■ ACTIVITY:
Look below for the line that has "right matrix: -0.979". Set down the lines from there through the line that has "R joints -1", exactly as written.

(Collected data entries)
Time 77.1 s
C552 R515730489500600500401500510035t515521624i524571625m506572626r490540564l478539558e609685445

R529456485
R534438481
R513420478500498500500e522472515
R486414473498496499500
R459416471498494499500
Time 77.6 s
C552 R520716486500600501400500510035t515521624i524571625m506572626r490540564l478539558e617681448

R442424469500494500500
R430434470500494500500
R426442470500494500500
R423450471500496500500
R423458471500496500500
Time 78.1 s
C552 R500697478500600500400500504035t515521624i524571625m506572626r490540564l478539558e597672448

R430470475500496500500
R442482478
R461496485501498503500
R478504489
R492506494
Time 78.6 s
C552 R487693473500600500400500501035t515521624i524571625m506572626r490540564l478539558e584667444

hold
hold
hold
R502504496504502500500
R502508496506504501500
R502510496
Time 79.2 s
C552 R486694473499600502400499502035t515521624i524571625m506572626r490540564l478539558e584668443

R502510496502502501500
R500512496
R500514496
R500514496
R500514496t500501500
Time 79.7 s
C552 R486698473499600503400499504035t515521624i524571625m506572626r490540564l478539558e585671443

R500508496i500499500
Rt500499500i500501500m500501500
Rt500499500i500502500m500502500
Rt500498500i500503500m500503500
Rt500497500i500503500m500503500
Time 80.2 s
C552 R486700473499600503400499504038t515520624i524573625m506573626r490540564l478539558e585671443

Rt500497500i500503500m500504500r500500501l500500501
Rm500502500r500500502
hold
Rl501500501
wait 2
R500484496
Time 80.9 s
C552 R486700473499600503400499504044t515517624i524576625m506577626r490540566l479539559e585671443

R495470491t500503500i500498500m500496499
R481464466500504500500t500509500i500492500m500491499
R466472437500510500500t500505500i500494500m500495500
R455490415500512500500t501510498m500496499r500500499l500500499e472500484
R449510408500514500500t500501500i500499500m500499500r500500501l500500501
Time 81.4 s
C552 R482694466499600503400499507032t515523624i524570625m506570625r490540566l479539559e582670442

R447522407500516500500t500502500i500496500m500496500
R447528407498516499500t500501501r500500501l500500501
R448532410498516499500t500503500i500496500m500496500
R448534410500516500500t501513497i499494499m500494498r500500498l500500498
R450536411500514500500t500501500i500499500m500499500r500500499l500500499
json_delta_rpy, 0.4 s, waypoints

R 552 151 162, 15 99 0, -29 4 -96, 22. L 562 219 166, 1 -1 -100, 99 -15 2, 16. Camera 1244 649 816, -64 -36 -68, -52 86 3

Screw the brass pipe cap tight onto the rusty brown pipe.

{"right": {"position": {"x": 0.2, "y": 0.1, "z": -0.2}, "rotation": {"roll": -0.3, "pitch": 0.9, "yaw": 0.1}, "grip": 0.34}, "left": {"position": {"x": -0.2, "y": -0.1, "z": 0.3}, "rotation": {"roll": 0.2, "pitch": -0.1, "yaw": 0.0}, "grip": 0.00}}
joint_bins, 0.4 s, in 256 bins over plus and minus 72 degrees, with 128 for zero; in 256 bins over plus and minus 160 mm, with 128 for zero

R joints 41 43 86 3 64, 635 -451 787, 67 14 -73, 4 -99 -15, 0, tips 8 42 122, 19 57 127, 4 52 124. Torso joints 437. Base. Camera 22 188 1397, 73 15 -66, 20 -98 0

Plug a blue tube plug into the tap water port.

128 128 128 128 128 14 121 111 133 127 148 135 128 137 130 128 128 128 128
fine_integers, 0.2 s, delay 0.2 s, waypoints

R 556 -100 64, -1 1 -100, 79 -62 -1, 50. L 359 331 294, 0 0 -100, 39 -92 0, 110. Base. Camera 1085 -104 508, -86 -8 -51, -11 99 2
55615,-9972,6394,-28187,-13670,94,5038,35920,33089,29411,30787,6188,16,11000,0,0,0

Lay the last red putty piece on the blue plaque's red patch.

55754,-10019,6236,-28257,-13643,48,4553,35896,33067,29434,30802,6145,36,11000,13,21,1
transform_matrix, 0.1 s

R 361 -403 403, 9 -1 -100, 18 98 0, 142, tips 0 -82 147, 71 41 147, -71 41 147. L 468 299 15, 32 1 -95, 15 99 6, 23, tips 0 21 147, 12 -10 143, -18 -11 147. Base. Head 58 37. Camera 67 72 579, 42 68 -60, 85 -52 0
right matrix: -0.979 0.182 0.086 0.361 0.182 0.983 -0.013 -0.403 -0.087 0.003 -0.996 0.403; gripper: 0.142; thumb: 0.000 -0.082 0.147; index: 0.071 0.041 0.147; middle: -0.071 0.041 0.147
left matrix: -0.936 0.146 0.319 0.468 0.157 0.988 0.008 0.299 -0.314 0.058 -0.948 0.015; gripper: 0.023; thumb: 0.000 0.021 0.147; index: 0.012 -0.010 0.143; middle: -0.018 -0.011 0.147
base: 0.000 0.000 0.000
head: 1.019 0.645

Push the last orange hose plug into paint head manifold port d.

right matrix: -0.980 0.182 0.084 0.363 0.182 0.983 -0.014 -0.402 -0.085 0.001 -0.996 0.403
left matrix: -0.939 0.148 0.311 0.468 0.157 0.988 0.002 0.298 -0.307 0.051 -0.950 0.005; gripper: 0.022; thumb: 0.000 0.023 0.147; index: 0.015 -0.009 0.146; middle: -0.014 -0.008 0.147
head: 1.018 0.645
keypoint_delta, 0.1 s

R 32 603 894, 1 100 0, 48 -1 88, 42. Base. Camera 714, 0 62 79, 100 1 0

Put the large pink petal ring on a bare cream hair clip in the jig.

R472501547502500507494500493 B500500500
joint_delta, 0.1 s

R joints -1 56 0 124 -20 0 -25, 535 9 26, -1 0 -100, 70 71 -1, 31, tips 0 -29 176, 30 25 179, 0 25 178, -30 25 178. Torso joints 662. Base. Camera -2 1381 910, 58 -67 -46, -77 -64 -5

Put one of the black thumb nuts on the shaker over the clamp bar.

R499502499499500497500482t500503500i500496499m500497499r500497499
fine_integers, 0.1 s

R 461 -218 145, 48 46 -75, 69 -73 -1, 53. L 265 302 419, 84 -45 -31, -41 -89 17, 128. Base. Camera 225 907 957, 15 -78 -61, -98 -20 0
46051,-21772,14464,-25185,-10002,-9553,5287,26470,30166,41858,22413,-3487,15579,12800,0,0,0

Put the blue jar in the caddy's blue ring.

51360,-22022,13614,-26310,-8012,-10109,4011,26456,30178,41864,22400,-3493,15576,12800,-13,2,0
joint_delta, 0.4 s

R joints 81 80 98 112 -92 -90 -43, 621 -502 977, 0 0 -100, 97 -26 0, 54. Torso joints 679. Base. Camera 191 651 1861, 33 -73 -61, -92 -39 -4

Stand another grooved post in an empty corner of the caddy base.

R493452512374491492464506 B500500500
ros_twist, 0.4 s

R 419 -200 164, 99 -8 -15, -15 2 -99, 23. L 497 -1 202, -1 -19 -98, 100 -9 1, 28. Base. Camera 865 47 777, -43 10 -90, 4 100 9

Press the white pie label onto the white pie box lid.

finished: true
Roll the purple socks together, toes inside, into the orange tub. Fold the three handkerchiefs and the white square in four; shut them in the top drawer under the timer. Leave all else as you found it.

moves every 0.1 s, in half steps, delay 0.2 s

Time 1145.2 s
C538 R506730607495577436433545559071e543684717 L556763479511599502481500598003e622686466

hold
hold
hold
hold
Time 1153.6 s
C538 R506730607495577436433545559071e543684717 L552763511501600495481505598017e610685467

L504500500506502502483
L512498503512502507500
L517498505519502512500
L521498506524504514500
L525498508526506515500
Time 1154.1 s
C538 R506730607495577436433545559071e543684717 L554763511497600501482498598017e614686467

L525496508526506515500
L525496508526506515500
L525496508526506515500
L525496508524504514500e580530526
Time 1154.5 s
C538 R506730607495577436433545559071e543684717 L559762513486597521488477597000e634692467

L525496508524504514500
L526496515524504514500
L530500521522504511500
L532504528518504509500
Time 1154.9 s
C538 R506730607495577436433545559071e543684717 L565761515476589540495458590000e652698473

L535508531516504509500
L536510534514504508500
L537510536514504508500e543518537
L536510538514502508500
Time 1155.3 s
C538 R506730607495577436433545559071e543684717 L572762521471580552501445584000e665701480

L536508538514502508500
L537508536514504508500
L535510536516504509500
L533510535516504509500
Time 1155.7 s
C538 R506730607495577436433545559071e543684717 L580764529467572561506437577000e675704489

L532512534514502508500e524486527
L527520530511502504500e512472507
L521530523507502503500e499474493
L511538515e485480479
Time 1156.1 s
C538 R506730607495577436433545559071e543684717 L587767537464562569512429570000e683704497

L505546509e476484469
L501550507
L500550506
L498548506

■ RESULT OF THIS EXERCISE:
right matrix: -0.979 0.182 0.086 0.361 0.182 0.983 -0.013 -0.403 -0.087 0.003 -0.996 0.403; gripper: 0.142; thumb: 0.000 -0.082 0.147; index: 0.071 0.041 0.147; middle: -0.071 0.041 0.147
left matrix: -0.936 0.146 0.319 0.468 0.157 0.988 0.008 0.299 -0.314 0.058 -0.948 0.015; gripper: 0.023; thumb: 0.000 0.021 0.147; index: 0.012 -0.010 0.143; middle: -0.018 -0.011 0.147
base: 0.000 0.000 0.000
head: 1.019 0.645

Push the last orange hose plug into paint head manifold port d.

right matrix: -0.980 0.182 0.084 0.363 0.182 0.983 -0.014 -0.402 -0.085 0.001 -0.996 0.403
left matrix: -0.939 0.148 0.311 0.468 0.157 0.988 0.002 0.298 -0.307 0.051 -0.950 0.005; gripper: 0.022; thumb: 0.000 0.023 0.147; index: 0.015 -0.009 0.146; middle: -0.014 -0.008 0.147
head: 1.018 0.645
keypoint_delta, 0.1 s

R 32 603 894, 1 100 0, 48 -1 88, 42. Base. Camera 714, 0 62 79, 100 1 0

Put the large pink petal ring on a bare cream hair clip in the jig.

R472501547502500507494500493 B500500500
joint_delta, 0.1 s

R joints -1 56 0 124 -20 0 -25, 535 9 26, -1 0 -100, 70 71 -1, 31, tips 0 -29 176, 30 25 179, 0 25 178, -30 25 178. Torso joints 662. Base. Camera -2 1381 910, 58 -67 -46, -77 -64 -5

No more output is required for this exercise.